GET /client-apps/public/{clientId}

This endpoint does not require a secret.

{
  "name": "My App",
  "publicName": "My App Verification",
  "branding": {
    "logoUrl": "https://example.com/logo.png",
    "primaryColor": "#1f4ed8"
  },
  "clientId": "client_abc123"
}

2. Authenticate Server Requests

Public integration APIs use client credentials in HTTP headers.

x-client-id: client_abc123
x-client-secret: your_client_secret
Content-Type: application/json

Use these headers from your backend only.

3. Send a KYT Transaction

For new transaction-monitoring integrations, use the KYT ingest endpoint.

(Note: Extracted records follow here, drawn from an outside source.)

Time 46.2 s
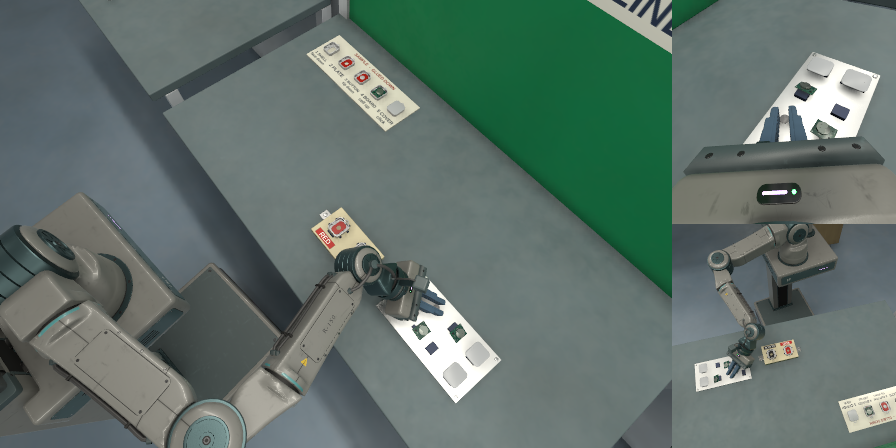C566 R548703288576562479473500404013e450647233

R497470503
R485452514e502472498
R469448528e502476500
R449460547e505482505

POST /kyt/transactions/ingest
{
  "transactionId": "order_100045",
  "externalCustomerId": "customer_789",
  "cpfCnpj": "***.014.426-**",
  "type": "PIX_TRANSFER",
  "channel": "MOBILE_APP",
  "amount": 1250.75,
  "currency": "BRL",
  "occurredAt": "2026-05-06T13:30:00.000Z",
  "origin": {
    "name": "Origin Customer",
    "cpfCnpj": "***.014.426-**",
    "accountReference": "acct_origin_001",
    "country": "BR"
  },
  "destination": {
    "name": "Destination Customer",
    "cpfCnpj": "***.000.000-**",
    "accountReference": "acct_dest_001",
    "country": "BR"
  },
  "metadata": {
    "deviceId": "device_123",
    "ipAddress": "203.0.113.10"
  }
}

A new transaction returns 202 Accepted. Re-sending the same transaction may return 200 OK with duplicate information so your integration can retry safely.

4. Listen for Webhooks

PredictaID sends asynchronous lifecycle and KYT events to your configured webhook URL.

At minimum, subscribe to:

  • kyt.transaction.queued
  • kyt.transaction.pipeline.completed
  • kyt.transaction.dead_lettered
  • session.created
  • session.completed
  • customer.identified

Verify X-PredictAid-Signature before processing the event. See Webhooks and Webhook Events Reference.

5. Route Review Outcomes

Some outcomes are automatic, but compliance-sensitive cases can require human review. Your integration should treat these states carefully:

  • REVIEW: a compliance analyst must review the customer, transaction, or evidence.
  • PEP or restrictive-list match: review is mandatory until confirmed, dismissed as false positive, or escalated.
  • Partial or missing score composition: the score is informational only and is not defensible for approval.
  • Missing audit trail: regulatory decisions and audit-ready exports are blocked until the trail is repaired.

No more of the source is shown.